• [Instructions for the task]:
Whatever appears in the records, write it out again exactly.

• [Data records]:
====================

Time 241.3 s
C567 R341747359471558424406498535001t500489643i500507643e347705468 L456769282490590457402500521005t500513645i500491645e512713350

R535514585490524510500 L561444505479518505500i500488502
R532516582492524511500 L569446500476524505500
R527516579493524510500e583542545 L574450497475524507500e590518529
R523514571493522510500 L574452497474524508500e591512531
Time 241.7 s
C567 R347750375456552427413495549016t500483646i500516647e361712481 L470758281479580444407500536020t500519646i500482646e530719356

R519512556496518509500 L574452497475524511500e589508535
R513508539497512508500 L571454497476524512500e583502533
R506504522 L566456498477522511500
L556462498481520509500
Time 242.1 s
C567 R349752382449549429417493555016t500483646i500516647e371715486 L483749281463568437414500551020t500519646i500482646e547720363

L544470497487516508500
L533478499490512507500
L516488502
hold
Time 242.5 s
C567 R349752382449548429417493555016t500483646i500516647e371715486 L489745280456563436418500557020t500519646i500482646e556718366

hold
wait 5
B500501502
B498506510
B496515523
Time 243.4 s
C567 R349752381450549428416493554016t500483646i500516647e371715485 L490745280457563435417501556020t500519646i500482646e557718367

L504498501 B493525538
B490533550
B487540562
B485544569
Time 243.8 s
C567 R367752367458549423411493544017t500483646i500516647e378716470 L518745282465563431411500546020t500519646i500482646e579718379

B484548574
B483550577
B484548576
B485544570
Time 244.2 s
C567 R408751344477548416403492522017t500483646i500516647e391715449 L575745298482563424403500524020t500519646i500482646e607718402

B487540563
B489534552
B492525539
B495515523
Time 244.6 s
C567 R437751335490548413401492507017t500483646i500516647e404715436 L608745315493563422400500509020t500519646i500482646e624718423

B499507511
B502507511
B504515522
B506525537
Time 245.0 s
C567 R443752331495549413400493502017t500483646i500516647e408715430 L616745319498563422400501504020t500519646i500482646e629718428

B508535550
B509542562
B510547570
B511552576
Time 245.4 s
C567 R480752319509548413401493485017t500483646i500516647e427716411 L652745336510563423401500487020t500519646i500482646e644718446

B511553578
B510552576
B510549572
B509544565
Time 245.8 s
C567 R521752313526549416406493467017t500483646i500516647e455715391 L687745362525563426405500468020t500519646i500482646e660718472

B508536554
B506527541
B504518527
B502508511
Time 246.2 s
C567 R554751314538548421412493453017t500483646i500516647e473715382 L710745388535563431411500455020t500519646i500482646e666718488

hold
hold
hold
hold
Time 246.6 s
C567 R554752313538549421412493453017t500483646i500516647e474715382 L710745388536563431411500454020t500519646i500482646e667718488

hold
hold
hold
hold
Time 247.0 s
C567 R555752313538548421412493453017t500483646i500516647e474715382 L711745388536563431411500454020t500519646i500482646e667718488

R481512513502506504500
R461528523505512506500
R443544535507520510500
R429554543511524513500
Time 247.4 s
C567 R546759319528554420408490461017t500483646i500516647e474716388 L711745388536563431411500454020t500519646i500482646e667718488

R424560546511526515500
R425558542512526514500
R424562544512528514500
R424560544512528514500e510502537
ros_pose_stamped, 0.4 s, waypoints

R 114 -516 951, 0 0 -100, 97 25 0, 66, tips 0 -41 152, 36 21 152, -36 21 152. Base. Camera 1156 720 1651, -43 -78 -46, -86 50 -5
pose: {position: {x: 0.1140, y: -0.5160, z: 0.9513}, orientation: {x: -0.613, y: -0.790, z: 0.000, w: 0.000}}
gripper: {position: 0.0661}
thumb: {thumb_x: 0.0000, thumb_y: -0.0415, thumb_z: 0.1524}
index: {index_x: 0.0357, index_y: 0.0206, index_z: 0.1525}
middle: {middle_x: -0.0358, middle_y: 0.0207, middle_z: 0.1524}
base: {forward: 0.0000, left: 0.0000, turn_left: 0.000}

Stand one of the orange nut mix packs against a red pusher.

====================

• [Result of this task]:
Time 241.3 s
C567 R341747359471558424406498535001t500489643i500507643e347705468 L456769282490590457402500521005t500513645i500491645e512713350

R535514585490524510500 L561444505479518505500i500488502
R532516582492524511500 L569446500476524505500
R527516579493524510500e583542545 L574450497475524507500e590518529
R523514571493522510500 L574452497474524508500e591512531
Time 241.7 s
C567 R347750375456552427413495549016t500483646i500516647e361712481 L470758281479580444407500536020t500519646i500482646e530719356

R519512556496518509500 L574452497475524511500e589508535
R513508539497512508500 L571454497476524512500e583502533
R506504522 L566456498477522511500
L556462498481520509500
Time 242.1 s
C567 R349752382449549429417493555016t500483646i500516647e371715486 L483749281463568437414500551020t500519646i500482646e547720363

L544470497487516508500
L533478499490512507500
L516488502
hold
Time 242.5 s
C567 R349752382449548429417493555016t500483646i500516647e371715486 L489745280456563436418500557020t500519646i500482646e556718366

hold
wait 5
B500501502
B498506510
B496515523
Time 243.4 s
C567 R349752381450549428416493554016t500483646i500516647e371715485 L490745280457563435417501556020t500519646i500482646e557718367

L504498501 B493525538
B490533550
B487540562
B485544569
Time 243.8 s
C567 R367752367458549423411493544017t500483646i500516647e378716470 L518745282465563431411500546020t500519646i500482646e579718379

B484548574
B483550577
B484548576
B485544570
Time 244.2 s
C567 R408751344477548416403492522017t500483646i500516647e391715449 L575745298482563424403500524020t500519646i500482646e607718402

B487540563
B489534552
B492525539
B495515523
Time 244.6 s
C567 R437751335490548413401492507017t500483646i500516647e404715436 L608745315493563422400500509020t500519646i500482646e624718423

B499507511
B502507511
B504515522
B506525537
Time 245.0 s
C567 R443752331495549413400493502017t500483646i500516647e408715430 L616745319498563422400501504020t500519646i500482646e629718428

B508535550
B509542562
B510547570
B511552576
Time 245.4 s
C567 R480752319509548413401493485017t500483646i500516647e427716411 L652745336510563423401500487020t500519646i500482646e644718446

B511553578
B510552576
B510549572
B509544565
Time 245.8 s
C567 R521752313526549416406493467017t500483646i500516647e455715391 L687745362525563426405500468020t500519646i500482646e660718472

B508536554
B506527541
B504518527
B502508511
Time 246.2 s
C567 R554751314538548421412493453017t500483646i500516647e473715382 L710745388535563431411500455020t500519646i500482646e666718488

hold
hold
hold
hold
Time 246.6 s
C567 R554752313538549421412493453017t500483646i500516647e474715382 L710745388536563431411500454020t500519646i500482646e667718488

hold
hold
hold
hold
Time 247.0 s
C567 R555752313538548421412493453017t500483646i500516647e474715382 L711745388536563431411500454020t500519646i500482646e667718488

R481512513502506504500
R461528523505512506500
R443544535507520510500
R429554543511524513500
Time 247.4 s
C567 R546759319528554420408490461017t500483646i500516647e474716388 L711745388536563431411500454020t500519646i500482646e667718488

R424560546511526515500
R425558542512526514500
R424562544512528514500
R424560544512528514500e510502537
ros_pose_stamped, 0.4 s, waypoints

R 114 -516 951, 0 0 -100, 97 25 0, 66, tips 0 -41 152, 36 21 152, -36 21 152. Base. Camera 1156 720 1651, -43 -78 -46, -86 50 -5
pose: {position: {x: 0.1140, y: -0.5160, z: 0.9513}, orientation: {x: -0.613, y: -0.790, z: 0.000, w: 0.000}}
gripper: {position: 0.0661}
thumb: {thumb_x: 0.0000, thumb_y: -0.0415, thumb_z: 0.1524}
index: {index_x: 0.0357, index_y: 0.0206, index_z: 0.1525}
middle: {middle_x: -0.0358, middle_y: 0.0207, middle_z: 0.1524}
base: {forward: 0.0000, left: 0.0000, turn_left: 0.000}

Stand one of the orange nut mix packs against a red pusher.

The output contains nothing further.